Flink学习笔记
前言:今天是学习 flink 的第 14 天啦!学习了 flink 高级特性和新特性之数据类型及 avro 序列化,主要是解决大数据领域数据规范化写入和规范化读取的问题,avro 数据结构可以节约存储空间,本文中结合企业真实应用场景,即 kafka 的读取和写入采用自定义序列化,结合自己实验猜想和代码实践,总结了很多自己的理解和想法,希望和大家多多交流!
Tips:"分享是快乐的源泉💧,在我的博客里,不仅有知识的海洋🌊,还有满满的正能量加持💪,快来和我一起分享这份快乐吧😊!
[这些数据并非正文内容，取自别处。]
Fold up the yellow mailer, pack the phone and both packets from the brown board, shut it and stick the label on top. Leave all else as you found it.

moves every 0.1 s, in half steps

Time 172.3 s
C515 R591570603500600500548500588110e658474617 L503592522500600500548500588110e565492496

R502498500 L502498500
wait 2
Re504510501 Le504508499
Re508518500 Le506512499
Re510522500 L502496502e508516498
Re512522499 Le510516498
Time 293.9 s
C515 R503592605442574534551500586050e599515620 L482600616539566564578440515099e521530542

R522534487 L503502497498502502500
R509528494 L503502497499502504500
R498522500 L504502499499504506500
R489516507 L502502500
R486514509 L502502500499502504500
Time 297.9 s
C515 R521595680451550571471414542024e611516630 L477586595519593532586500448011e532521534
喜欢我的博客的话,记得点个红心❤️和小关小注哦!您的支持是我创作的动力!"
文章目录
- Flink学习笔记
- 四、Flink 高级特性和新特性
- 4. 数据类型及序列化
- 4.1 数据类型
- 4.2 POJO 类型细节
- 4.3 Avro优点介绍
- 4.4 定义Avro Json格式
- 4.5 使用 Java 自定义序列化到 Kfaka
- 4.5.1 准备数据
- 4.5.2 自定义Avro 序列化和反序列化
- 4.5.3 创建生产者工具类
- 4.5.4 创建消费者工具类
- 4.5.5 运行程序
- 4.6 使用 Flink 自定义序列化到 Kafka
- 4.6.1 准备数据
- 4.6.2 自定义Avro 序列化和反序列化
- 4.6.3 创建 Flink-source 类
- 4.6.4 创建 Flink-sink 类
- 4.6.5 运行程序
四、Flink 高级特性和新特性
4. 数据类型及序列化
4.1 数据类型
flink 支持的数据类型:七种
4.2 POJO 类型细节
注意事项:
- 该类需要有 public 修饰
- 该类需要有 public 修饰的无参构造函数
- 该类的所有(no-static)、(no-transient)字段必须是 public,如果不是 public 则必须是有标准的 getter 和 setter
- 该类的所有字段都必须是 flink 支持的数据类型
4.3 Avro优点介绍
-
Avro 是数据序列化系统,支持大批量数据交换的应用。
-
支持二进制序列化方式,性能好 / 效率高,使用 JSON 描述。
-
动态语言友好,RPC 远程调用,支持同步和异步通信。
4.4 定义Avro Json格式
- namespace:要生成的目录
- type:类型 avro 需要指定 record
- name:会自动生成的对象
- fields:要指定的字段
注意: 创建的文件后缀名一定要叫 avsc,而不是 avro 后缀,使用 idea 生成 Order 对象
{"namespace": "cn.itcast.beans","type": "record","name": "OrderModel","fields": [{"name": "userId", "type": "string"},{"name": "timestamp", "type": "long"},{"name": "money", "type": "double"},{"name": "category", "type": "string"}]
}
注意:由于在导入 pom 依赖的时候,需要注意插件冲突,注释掉以下依赖,不然会一直爆错!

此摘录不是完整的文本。